_sobre este livro
“É preciso aprender a fica submerso/por algum tempo”, escreveu Alberto Pucheu num dos grandes poemas desta década. Em Cidade submersa, de José Antônio Cavalcanti, submersão/subversão nos fazem prender a respiração nas três partes do livro. Não se pode dizer, no entanto, que a cidade esteja situada no leito de qualquer oceano. Localiza-se, ignorando extensões territoriais, no interior de um estado líquido em que viver é a longa espera por algo que talvez não venha.
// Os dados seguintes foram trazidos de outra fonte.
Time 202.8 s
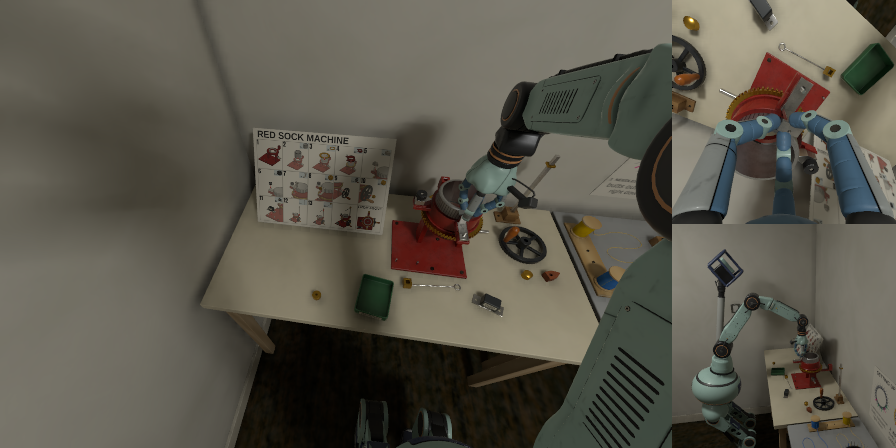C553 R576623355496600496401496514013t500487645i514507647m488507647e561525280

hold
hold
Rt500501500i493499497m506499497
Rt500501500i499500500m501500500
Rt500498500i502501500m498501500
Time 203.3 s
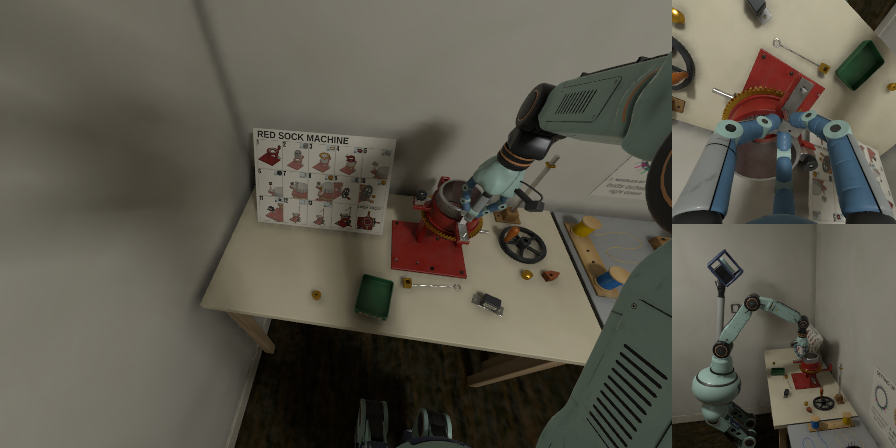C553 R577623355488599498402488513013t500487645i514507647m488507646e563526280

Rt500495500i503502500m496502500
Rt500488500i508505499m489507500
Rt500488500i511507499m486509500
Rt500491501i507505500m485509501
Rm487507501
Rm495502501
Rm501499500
A arte, no entanto, é o que escapa ao não vir. Daí a necessidade permanente de inventar o fôlego, renová-lo, buscar aquilo que se agita acima da superfície perdida entre o aberto e o inalcançável.
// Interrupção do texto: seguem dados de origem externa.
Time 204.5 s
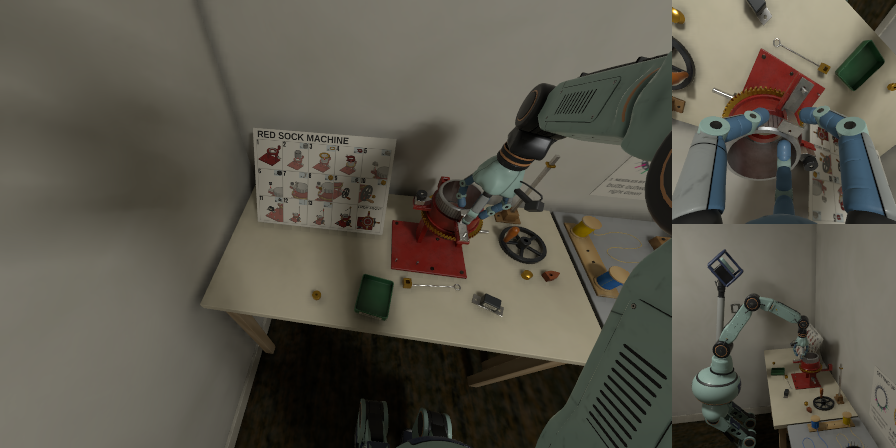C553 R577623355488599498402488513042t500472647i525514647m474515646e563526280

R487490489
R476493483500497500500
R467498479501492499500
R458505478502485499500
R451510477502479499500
“Submersa” é pista falsa. Seria “um cinza matricial/flexionado por línguas polidas/em verbos sem pessoas?” Ou antes “a memória de civilizações submersas/Atlântidas devassas como a nossa/mergulhadas/gota a gota/na barbárie?” Ou, ainda, “a faca cega/miseravelmente cega/dos dias que não virão”. O sufoco contemporâneo obriga a reinvenção do fôlego como arte de resistência. Se o poema ainda respira, cabe ao leitor se apropriar dele a fim de sobreviver nesse mar demencial, nessa espessa camada de desconforto e insegurança, nesse espaço hostil à circulação da arte e dos afetos na necrocidade em permanente estado de exceção. Nesse sentido, “Teoria do afundamento” (quebra das fronteiras do texto poético), entre o humor e o ontológico, formula uma pré-história do refúgio em áreas fora dos radares, das câmaras de vigilância dos podres poderes constituídos. Resistência poético-política em bolsa antiamniótica, já que proteção é tudo o que não temos.
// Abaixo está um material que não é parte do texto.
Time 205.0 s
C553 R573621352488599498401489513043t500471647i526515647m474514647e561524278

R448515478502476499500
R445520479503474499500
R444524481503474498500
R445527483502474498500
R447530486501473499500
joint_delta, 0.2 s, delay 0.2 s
“Suburbanners”, em sua origem, foi uma série de poemas ambientados na área de naufrágios da Zona Norte do Rio de Janeiro. Em função dessa zona abissal, cheia de correntezas mais perigosas e camadas mais espessas de dor e desamparo, acabou gozando de certa autonomia.
A última parte de Cidade submersa, “Haicais em falso”, diminui a pressão e renova o fôlego. A aproximação à luminosidade dos dias azuis não acena com a solidez de qualquer terra à vista, mas, ao alcançar um estado de encanto e leveza, aguça a percepção da presença daquilo que vige acima da linha d’água.
Tenho certeza de que, após o mergulho nas páginas deste livro, o leitor sairá com o fôlego renovado.